Electrochemistry

https://imgur.com/a/S3SJGJA

Solution A contains both iron(II) and iron(III) ions
Q:
A student suggested that, for standard conditions, solution A should be
made by mixing equal volumes of 1 moldm−3 iron(II) sulfate solution and 1 moldm−3 iron(III) sulfate solution.
This mixture is not suitable for measuring the standard electrode potential of this cell.
State how this mixture should be changed. Justify your answer.

Answer:
Iron(II) sulfate should be 2 mol dm—3 (Mark 1)
Mixture should be 1 mol dm—3 with respect to each iron ion (in standard
electrode) (mark 2)

Can some explain how to approach this question and how to get the answers mentioned above?
Thank you!

ps - I added a link with the cell diagram if necessary

Standard conditions are 1 mol dm-3 for the Fe2+ and Fe3+ ions, rather than the conc of the compounds.

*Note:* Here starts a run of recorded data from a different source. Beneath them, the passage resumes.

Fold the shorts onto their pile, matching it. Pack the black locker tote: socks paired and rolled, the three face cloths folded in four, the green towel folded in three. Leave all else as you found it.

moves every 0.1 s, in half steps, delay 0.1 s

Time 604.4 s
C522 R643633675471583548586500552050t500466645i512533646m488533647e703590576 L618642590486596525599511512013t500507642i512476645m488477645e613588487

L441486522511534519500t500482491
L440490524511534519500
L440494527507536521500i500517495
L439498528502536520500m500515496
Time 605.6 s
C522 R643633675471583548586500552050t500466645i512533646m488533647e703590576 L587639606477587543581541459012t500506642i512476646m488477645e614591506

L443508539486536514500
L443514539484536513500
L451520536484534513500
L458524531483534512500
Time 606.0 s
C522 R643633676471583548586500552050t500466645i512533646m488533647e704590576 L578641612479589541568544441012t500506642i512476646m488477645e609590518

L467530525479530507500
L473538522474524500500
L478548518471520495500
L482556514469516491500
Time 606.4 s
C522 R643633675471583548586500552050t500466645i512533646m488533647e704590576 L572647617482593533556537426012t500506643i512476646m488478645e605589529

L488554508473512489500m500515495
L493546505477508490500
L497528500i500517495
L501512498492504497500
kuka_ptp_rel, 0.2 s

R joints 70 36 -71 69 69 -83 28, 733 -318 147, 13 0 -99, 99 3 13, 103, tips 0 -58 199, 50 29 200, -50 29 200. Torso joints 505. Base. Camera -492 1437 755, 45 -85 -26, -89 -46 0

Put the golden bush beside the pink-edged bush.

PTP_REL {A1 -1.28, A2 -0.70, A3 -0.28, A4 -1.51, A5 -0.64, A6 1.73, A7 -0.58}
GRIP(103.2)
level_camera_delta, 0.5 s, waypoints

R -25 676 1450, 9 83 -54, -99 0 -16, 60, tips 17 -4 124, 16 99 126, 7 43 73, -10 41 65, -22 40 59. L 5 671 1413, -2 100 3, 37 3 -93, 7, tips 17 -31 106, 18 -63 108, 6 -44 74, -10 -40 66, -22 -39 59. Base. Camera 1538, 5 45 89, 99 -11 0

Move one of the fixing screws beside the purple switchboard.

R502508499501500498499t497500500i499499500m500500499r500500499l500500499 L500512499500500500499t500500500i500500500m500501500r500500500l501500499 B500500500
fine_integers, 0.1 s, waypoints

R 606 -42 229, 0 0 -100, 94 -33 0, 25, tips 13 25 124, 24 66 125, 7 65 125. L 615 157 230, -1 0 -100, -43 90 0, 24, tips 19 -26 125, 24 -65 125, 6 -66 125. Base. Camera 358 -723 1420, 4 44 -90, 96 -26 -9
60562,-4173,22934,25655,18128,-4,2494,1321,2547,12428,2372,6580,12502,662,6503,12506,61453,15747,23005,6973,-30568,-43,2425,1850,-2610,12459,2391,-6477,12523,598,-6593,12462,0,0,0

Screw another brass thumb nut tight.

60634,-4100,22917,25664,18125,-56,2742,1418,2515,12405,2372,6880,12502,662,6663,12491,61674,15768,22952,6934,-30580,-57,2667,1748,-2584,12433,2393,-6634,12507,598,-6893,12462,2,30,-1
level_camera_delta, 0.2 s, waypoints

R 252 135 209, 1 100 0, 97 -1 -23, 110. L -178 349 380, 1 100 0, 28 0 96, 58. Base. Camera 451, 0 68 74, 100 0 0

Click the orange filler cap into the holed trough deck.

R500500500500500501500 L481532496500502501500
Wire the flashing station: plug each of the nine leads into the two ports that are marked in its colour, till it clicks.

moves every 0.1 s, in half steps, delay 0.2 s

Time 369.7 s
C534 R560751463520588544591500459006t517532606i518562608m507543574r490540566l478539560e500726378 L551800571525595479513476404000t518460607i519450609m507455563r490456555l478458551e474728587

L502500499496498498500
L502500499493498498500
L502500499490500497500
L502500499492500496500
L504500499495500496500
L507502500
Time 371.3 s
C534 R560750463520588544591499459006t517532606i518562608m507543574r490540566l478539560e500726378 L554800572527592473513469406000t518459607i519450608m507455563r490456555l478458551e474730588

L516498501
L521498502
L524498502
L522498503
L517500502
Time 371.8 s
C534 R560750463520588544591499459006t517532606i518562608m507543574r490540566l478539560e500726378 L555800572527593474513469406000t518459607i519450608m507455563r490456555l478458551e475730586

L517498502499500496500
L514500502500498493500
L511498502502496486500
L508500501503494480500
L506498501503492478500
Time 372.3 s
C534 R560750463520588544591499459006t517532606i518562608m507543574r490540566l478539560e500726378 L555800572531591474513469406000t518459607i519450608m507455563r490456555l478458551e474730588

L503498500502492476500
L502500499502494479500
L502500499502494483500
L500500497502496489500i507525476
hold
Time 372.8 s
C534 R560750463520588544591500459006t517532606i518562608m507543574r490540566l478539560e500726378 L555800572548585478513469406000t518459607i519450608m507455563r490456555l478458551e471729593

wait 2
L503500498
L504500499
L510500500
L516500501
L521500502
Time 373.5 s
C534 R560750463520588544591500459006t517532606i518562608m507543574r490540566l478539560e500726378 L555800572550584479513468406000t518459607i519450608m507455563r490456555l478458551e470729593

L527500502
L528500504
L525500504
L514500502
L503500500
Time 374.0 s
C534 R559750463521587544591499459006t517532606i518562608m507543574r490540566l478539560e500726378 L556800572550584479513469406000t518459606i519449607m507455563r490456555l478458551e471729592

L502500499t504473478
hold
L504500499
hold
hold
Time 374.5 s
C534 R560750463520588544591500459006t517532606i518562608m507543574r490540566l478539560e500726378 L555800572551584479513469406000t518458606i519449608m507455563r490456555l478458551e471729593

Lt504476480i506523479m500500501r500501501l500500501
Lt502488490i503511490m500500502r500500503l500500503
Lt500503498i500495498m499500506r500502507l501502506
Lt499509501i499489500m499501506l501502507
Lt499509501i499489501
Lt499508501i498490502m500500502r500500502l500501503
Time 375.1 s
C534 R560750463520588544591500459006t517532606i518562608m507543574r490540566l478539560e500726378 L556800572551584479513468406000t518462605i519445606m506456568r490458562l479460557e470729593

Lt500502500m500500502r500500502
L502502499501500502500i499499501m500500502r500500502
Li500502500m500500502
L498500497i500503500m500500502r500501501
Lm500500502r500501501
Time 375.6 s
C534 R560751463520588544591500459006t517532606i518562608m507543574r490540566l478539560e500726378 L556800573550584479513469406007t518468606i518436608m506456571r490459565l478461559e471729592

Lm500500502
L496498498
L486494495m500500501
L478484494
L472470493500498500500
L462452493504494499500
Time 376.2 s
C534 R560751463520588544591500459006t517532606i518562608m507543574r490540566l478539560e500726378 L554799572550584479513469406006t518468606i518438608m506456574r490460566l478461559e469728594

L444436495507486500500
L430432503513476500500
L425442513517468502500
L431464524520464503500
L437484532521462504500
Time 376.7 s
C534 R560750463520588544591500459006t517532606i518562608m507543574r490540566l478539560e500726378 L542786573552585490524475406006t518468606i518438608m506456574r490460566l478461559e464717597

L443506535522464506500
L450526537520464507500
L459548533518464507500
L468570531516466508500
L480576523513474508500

1 mol of Fe2(SO4)3 i.e. iron(III) sulfate contains 2 mol of Fe3+ ions. 1 mol dm-3 Fe2(SO4)3 therefore contains 2 mol dm-3 of Fe3+ ions.

bro could you please explain your answer?

ok so basically, for a standard solution to be formed, the cell solution must be 1mol dm^-3 with respect to both Fe 2+ and Fe 3+ ions...

not the compounds feso4, fe2(SO4)3 etc

hence we have to find the indivdual ion concentrations from the compound itself...

to do that we will simply look at the mole ratio.

1 mol of FeSO4 produces 1 mol of Fe2+

1 mol of Fe2(SO4)3 produces 2 moles of Fe 3+ ....

The mole ratio we just found works for conc too

eg 1 moldm^-3 of fe2(so4)3 gives 2 moldm^3 of Fe 3+


note that when volume is doubled... conc is halved...

Surely if you double concentration of FeSO4 that would make it 2moldm-3 and Fe2(SO4)3 is also 2 moldm-3. But, doesn't it have to be 1 moldm-3.

So why don't you half concentration of Fe2(SO4)3 so they are both 1 moldm-3?